Savannah Morgan

Personal information
- Nationality: British
- Born: Savannah McKenzie Morgan 21 October 2007 (age 18)

Sport
- Sport: Athletics
- Event: Sprint

Achievements and titles
- Personal best: 100m: 11.53 (2026)

Medal record
Women's athletics
Representing Great Britain
World U20 Championships
| Silver medal – second place | 2026 Eugene | 4x100 m mixed |

= Savannah Morgan =

British athlete

Savannah McKenzie Morgan (born 21 October 2007) is a British sprinter.

==Biography==
From Dallington, Northamptonshire, Morgan trained at Northampton Athletics Club and showed aptitude for sprinting from a young age, breaking UK sprint records in the 10 and 11 years-old age-groups.

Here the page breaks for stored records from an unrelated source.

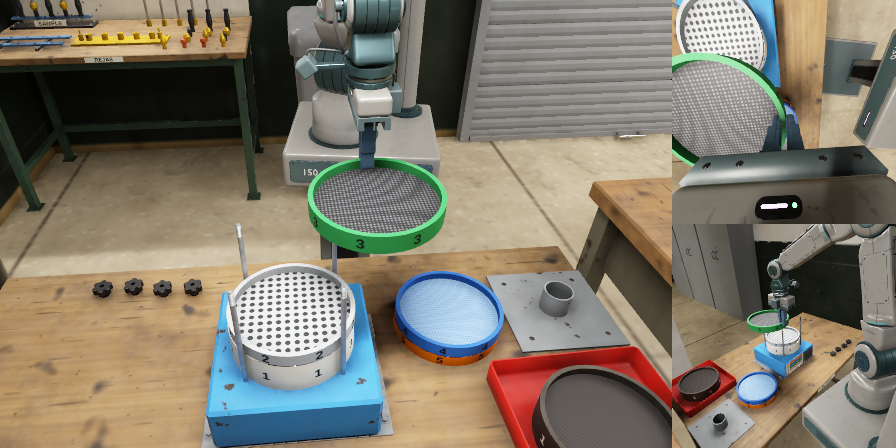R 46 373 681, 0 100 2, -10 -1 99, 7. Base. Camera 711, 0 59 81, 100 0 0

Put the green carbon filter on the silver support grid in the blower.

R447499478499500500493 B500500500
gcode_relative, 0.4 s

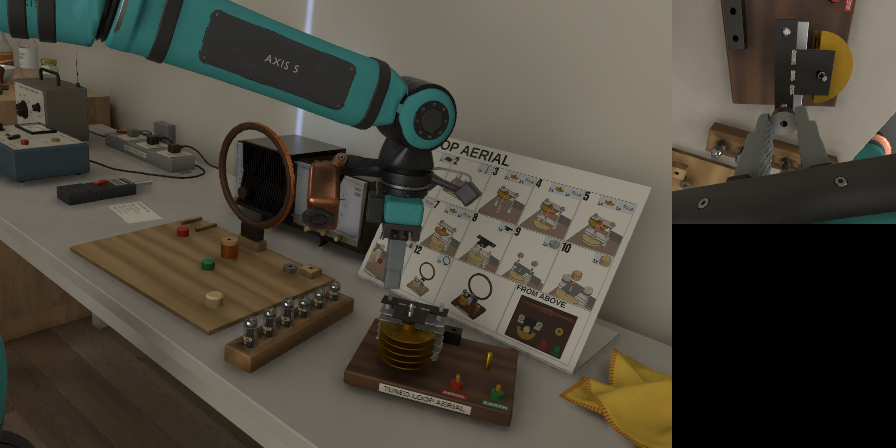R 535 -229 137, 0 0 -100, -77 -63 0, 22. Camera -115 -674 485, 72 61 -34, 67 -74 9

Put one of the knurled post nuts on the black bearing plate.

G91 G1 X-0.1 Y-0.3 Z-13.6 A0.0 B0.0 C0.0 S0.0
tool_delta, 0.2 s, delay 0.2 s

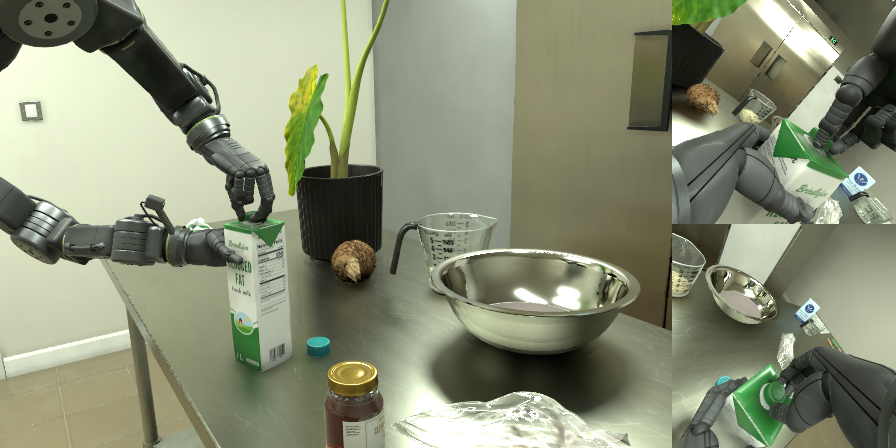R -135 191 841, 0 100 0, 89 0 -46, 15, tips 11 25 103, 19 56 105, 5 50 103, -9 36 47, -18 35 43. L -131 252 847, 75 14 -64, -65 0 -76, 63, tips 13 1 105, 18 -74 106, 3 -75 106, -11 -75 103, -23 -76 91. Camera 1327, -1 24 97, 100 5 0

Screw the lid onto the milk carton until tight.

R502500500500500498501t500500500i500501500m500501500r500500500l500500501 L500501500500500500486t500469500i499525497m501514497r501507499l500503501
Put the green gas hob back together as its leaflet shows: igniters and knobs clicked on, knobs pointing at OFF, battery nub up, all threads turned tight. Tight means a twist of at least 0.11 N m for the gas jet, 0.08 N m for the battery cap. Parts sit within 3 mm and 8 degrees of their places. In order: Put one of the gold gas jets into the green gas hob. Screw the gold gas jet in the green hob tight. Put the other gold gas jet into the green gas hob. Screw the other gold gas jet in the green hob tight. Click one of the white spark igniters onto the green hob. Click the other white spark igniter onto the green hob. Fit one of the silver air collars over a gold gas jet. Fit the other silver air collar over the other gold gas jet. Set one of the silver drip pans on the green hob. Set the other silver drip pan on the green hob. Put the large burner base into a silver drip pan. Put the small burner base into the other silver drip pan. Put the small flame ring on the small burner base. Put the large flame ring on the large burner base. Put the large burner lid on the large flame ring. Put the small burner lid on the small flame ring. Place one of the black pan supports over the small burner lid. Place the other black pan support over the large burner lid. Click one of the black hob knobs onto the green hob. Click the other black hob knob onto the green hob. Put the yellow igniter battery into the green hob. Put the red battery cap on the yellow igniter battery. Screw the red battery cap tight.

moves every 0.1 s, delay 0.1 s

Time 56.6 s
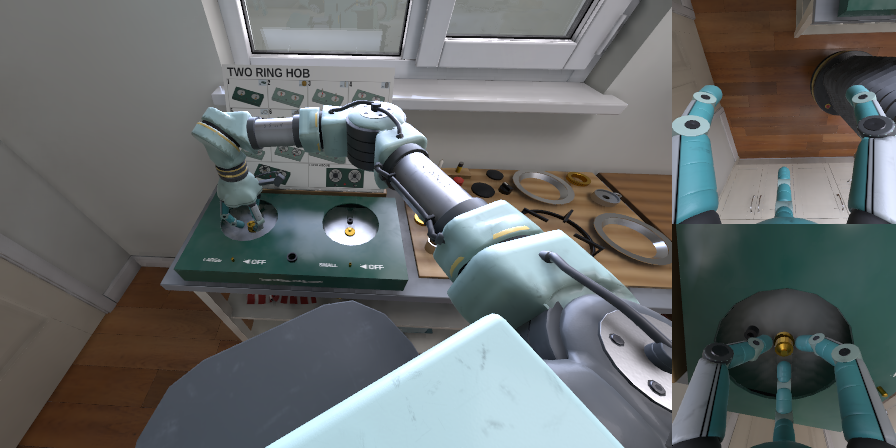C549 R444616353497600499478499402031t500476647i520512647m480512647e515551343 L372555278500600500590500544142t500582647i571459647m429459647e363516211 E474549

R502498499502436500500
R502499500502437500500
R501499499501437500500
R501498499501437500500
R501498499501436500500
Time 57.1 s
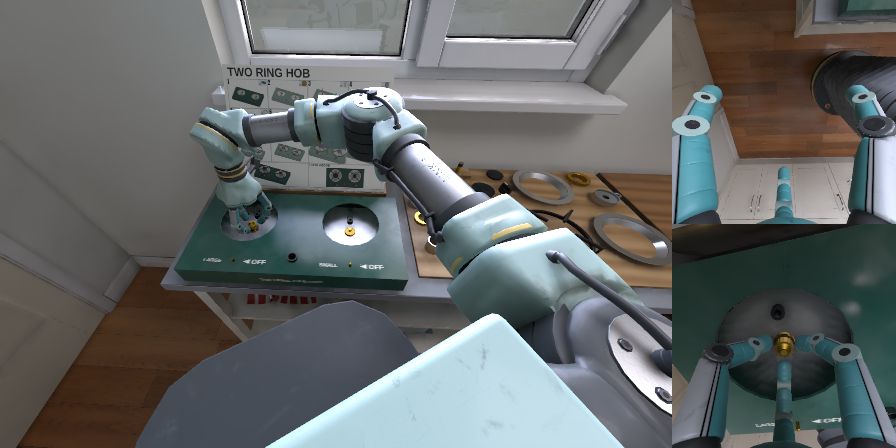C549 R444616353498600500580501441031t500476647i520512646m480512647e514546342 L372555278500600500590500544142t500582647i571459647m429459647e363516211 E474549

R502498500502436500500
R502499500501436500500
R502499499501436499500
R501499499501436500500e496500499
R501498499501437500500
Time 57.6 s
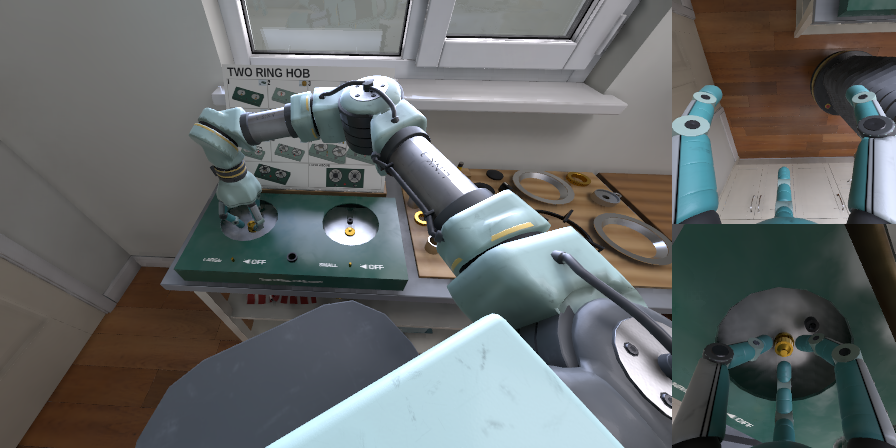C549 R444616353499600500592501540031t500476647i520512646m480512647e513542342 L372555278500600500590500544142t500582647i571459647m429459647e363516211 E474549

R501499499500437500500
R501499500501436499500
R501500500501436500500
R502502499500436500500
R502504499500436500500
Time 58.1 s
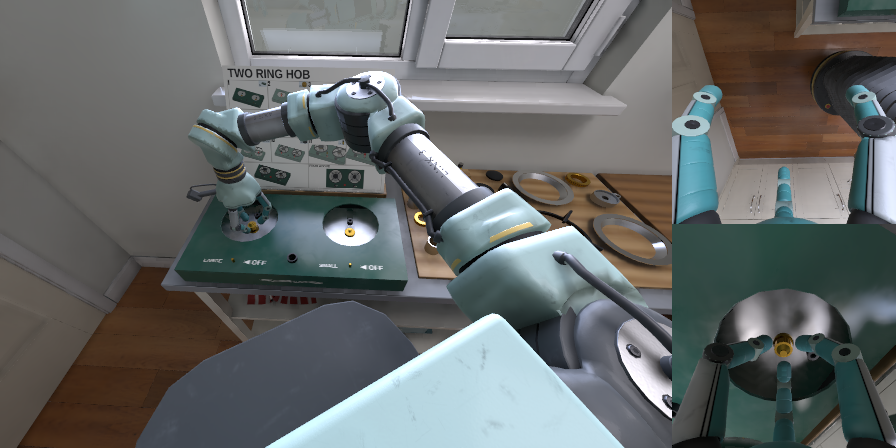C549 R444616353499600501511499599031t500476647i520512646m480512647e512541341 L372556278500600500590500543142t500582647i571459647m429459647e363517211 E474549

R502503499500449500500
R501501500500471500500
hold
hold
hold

Having ran 8.50 seconds for the 60 metres as a ten year-old she was used in an advertising campaign by the sportswear brand Nike in 2018.

In June 2026, she was part of a British mixed sprint relay team which set a new U20 British record of 42.21 seconds at the Mannheim International Gala, alongside Joel Masters, Ava Freeman and Mathew Ajayi. On 6 August, she was part of a Great Britain 4 x 100 metres mixed relay team alongside Ajayi, Sophie Thomas and Divine Iheme who set a world under-20 record of 41.60 seconds in heat two at the 2026 World Athletics U20 Championships. In the final, she ran as the Great Britain team lowered their time to 41.38 seconds and won the silver medal, finishing behind a new world-record setting Italian quartet led home by Kelly Doualla.

==Personal life==
Morgan is the sister of international runner Corinne Humphreys.